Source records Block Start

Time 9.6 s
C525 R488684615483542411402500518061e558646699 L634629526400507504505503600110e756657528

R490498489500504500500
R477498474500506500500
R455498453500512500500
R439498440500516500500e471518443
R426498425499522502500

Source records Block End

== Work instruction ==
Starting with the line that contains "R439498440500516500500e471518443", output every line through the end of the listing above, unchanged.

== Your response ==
R439498440500516500500e471518443
R426498425499522502500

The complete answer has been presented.